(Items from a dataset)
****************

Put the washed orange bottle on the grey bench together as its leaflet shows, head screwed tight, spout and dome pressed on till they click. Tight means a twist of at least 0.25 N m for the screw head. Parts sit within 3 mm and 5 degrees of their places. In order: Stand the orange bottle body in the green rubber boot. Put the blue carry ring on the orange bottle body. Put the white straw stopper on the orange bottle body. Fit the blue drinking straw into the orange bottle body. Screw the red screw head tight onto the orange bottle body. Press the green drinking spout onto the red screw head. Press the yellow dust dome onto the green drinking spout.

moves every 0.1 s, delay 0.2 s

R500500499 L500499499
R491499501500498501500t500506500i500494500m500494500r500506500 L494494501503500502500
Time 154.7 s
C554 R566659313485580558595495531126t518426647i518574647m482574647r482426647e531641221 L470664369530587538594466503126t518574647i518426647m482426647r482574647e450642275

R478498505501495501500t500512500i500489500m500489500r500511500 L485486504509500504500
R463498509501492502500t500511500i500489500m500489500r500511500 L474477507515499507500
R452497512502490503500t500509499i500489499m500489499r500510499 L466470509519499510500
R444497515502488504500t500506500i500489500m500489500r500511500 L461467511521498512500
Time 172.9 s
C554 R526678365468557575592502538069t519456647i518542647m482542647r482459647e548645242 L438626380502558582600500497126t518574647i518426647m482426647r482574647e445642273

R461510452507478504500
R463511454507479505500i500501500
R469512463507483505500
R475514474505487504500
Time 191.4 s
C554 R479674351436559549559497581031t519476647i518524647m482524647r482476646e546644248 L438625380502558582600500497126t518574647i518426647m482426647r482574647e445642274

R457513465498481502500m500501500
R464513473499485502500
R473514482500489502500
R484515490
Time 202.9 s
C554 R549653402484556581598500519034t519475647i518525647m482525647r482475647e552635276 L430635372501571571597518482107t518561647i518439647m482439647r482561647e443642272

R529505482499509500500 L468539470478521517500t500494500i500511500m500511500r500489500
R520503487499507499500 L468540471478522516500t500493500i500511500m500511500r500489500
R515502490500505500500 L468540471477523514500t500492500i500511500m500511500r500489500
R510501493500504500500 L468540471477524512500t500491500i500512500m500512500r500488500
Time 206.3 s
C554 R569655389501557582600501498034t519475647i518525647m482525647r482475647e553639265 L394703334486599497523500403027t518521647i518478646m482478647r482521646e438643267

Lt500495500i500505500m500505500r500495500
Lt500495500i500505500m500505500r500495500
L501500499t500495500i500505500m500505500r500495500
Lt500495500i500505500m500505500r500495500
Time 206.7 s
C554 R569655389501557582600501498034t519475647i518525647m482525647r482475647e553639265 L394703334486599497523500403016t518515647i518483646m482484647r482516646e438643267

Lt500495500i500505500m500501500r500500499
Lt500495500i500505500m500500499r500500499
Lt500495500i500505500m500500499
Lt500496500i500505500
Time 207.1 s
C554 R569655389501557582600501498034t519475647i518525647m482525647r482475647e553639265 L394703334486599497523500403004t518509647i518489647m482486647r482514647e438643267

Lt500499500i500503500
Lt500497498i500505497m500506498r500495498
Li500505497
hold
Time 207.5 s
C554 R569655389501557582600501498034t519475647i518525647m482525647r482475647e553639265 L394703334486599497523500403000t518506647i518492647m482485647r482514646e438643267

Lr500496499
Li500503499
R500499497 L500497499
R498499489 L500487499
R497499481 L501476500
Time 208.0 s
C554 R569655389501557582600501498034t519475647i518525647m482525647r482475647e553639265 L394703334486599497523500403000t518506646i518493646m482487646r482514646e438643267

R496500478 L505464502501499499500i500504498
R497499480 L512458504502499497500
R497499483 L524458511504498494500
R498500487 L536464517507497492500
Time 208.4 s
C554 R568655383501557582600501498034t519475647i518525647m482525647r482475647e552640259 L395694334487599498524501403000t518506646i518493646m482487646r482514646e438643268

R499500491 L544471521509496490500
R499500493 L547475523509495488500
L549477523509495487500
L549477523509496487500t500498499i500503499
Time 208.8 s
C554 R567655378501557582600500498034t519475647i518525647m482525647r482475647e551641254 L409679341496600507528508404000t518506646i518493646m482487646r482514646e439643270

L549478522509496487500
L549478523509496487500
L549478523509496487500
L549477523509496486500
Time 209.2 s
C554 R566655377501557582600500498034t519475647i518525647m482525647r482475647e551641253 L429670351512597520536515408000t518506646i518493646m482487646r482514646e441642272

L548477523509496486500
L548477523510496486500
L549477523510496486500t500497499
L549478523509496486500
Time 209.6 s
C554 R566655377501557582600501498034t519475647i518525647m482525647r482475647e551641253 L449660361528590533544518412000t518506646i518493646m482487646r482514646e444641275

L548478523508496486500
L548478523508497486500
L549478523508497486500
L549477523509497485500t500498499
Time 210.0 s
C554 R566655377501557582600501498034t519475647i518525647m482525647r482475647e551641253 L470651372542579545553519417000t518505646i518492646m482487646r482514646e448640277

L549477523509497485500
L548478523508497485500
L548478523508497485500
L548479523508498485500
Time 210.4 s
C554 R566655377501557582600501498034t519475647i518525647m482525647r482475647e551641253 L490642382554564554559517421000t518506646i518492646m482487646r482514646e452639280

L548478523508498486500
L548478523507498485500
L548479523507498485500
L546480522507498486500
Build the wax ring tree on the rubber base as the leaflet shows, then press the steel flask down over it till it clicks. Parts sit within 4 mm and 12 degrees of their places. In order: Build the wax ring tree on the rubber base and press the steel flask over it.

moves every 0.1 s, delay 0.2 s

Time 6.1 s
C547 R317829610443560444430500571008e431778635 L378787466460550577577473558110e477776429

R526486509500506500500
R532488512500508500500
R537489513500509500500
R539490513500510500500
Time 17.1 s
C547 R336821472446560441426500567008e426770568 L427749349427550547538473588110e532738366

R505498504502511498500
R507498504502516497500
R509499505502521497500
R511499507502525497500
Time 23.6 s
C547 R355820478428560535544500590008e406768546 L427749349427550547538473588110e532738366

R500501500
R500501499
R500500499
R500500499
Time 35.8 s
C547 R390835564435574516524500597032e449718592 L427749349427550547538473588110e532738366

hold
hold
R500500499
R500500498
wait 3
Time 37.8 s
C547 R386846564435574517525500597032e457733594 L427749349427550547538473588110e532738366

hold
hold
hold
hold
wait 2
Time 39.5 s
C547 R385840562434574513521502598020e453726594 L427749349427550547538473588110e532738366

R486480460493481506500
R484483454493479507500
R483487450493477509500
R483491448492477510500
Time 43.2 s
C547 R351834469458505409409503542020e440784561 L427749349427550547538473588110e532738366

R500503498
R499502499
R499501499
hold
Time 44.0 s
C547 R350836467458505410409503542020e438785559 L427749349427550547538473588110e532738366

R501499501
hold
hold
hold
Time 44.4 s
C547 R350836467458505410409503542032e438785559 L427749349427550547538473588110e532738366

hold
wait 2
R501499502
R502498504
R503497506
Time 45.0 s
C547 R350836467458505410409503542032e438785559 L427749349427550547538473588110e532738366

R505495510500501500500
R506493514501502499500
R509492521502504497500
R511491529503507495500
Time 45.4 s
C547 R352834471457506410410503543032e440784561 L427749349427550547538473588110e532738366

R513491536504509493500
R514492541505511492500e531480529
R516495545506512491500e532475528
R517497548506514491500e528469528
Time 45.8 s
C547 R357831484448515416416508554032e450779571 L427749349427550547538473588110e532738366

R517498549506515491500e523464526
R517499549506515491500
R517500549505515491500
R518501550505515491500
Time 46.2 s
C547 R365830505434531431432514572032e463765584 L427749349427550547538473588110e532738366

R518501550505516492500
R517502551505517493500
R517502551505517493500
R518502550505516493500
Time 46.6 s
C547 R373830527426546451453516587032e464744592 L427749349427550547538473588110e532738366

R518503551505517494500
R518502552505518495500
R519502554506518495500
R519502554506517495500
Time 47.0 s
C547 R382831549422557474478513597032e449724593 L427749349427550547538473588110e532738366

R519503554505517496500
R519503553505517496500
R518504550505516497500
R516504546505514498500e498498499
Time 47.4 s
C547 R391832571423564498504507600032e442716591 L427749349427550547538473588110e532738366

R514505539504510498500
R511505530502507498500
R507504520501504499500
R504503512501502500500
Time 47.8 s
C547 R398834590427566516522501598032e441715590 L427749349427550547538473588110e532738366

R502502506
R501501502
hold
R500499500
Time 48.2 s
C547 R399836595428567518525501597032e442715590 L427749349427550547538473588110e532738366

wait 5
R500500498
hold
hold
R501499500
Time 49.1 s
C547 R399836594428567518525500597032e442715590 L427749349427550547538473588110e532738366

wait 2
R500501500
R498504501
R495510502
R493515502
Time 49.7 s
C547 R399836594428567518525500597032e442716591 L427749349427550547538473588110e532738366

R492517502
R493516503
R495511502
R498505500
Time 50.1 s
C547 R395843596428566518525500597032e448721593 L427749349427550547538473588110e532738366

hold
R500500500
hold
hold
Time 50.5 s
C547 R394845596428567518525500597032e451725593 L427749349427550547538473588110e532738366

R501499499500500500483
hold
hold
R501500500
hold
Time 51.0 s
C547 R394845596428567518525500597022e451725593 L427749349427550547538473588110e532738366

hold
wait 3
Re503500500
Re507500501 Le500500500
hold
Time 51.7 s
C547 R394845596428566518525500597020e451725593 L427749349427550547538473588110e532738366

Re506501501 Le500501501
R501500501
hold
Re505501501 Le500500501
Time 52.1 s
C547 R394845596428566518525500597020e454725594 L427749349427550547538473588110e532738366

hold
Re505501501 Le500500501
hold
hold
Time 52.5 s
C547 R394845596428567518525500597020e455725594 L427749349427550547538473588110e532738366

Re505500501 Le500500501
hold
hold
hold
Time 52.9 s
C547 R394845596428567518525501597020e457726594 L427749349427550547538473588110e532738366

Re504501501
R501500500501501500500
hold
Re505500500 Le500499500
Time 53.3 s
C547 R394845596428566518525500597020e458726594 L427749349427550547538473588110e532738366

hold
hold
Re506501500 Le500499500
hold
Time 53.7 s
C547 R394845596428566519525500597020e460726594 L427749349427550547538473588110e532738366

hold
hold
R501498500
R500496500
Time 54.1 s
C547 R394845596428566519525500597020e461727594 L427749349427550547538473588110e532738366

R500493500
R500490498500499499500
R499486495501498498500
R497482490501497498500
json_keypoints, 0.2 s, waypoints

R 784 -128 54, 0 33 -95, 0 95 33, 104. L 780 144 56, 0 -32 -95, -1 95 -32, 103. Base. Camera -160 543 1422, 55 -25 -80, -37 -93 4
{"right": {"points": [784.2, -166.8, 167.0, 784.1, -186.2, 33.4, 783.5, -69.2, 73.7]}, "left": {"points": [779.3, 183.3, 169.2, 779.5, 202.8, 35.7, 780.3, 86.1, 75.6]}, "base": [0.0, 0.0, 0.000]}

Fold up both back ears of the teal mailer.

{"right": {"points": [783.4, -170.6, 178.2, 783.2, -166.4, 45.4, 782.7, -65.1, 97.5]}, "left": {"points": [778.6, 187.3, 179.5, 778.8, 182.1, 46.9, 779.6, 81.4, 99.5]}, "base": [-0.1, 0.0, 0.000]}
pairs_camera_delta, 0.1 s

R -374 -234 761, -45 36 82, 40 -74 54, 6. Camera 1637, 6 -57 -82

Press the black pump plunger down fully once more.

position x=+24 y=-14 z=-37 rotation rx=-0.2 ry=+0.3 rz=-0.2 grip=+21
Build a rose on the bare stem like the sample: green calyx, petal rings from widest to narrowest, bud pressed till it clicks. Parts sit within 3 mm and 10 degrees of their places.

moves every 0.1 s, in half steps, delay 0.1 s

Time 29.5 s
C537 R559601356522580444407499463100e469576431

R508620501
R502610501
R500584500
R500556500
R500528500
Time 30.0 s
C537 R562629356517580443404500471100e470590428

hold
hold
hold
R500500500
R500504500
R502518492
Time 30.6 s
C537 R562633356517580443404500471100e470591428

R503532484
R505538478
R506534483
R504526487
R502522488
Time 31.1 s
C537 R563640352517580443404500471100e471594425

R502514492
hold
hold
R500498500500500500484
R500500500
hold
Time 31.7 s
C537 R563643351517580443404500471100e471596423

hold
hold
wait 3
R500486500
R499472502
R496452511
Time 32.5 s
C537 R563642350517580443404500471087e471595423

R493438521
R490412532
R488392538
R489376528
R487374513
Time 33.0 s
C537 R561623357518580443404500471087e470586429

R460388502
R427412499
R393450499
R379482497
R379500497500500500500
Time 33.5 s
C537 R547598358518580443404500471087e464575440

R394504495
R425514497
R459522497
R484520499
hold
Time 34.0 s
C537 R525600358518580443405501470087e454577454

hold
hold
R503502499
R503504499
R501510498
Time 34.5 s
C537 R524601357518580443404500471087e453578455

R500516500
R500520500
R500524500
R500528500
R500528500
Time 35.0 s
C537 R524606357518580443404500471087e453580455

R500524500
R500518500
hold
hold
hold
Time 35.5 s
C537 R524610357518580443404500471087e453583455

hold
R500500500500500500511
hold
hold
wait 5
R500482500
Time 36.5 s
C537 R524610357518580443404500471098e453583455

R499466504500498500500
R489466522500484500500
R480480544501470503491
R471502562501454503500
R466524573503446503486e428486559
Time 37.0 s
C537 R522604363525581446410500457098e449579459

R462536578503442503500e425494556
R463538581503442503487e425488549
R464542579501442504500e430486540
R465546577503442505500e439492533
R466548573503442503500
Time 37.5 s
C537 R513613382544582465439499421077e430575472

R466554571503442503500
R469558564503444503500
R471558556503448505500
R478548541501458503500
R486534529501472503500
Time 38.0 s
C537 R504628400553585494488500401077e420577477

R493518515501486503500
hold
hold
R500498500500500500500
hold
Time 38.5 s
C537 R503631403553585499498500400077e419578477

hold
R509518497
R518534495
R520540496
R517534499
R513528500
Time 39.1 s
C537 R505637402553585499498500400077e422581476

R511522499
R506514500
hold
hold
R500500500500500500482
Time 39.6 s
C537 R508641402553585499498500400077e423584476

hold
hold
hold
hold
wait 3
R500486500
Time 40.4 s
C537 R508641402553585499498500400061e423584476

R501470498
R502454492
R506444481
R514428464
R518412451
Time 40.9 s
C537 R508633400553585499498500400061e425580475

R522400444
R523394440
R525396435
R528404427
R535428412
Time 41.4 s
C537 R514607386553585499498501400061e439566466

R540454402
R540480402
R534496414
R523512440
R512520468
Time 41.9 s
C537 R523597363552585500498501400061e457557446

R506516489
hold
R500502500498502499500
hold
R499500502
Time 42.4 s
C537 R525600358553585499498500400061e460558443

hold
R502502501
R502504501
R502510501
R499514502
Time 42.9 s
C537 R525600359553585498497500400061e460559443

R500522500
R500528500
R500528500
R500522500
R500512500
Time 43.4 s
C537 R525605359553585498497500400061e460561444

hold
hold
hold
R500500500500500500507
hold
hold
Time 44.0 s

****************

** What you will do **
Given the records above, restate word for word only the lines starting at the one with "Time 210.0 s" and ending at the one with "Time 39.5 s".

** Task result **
Time 210.0 s
C554 R566655377501557582600501498034t519475647i518525647m482525647r482475647e551641253 L470651372542579545553519417000t518505646i518492646m482487646r482514646e448640277

L549477523509497485500
L548478523508497485500
L548478523508497485500
L548479523508498485500
Time 210.4 s
C554 R566655377501557582600501498034t519475647i518525647m482525647r482475647e551641253 L490642382554564554559517421000t518506646i518492646m482487646r482514646e452639280

L548478523508498486500
L548478523507498485500
L548479523507498485500
L546480522507498486500
Build the wax ring tree on the rubber base as the leaflet shows, then press the steel flask down over it till it clicks. Parts sit within 4 mm and 12 degrees of their places. In order: Build the wax ring tree on the rubber base and press the steel flask over it.

moves every 0.1 s, delay 0.2 s

Time 6.1 s
C547 R317829610443560444430500571008e431778635 L378787466460550577577473558110e477776429

R526486509500506500500
R532488512500508500500
R537489513500509500500
R539490513500510500500
Time 17.1 s
C547 R336821472446560441426500567008e426770568 L427749349427550547538473588110e532738366

R505498504502511498500
R507498504502516497500
R509499505502521497500
R511499507502525497500
Time 23.6 s
C547 R355820478428560535544500590008e406768546 L427749349427550547538473588110e532738366

R500501500
R500501499
R500500499
R500500499
Time 35.8 s
C547 R390835564435574516524500597032e449718592 L427749349427550547538473588110e532738366

hold
hold
R500500499
R500500498
wait 3
Time 37.8 s
C547 R386846564435574517525500597032e457733594 L427749349427550547538473588110e532738366

hold
hold
hold
hold
wait 2
Time 39.5 s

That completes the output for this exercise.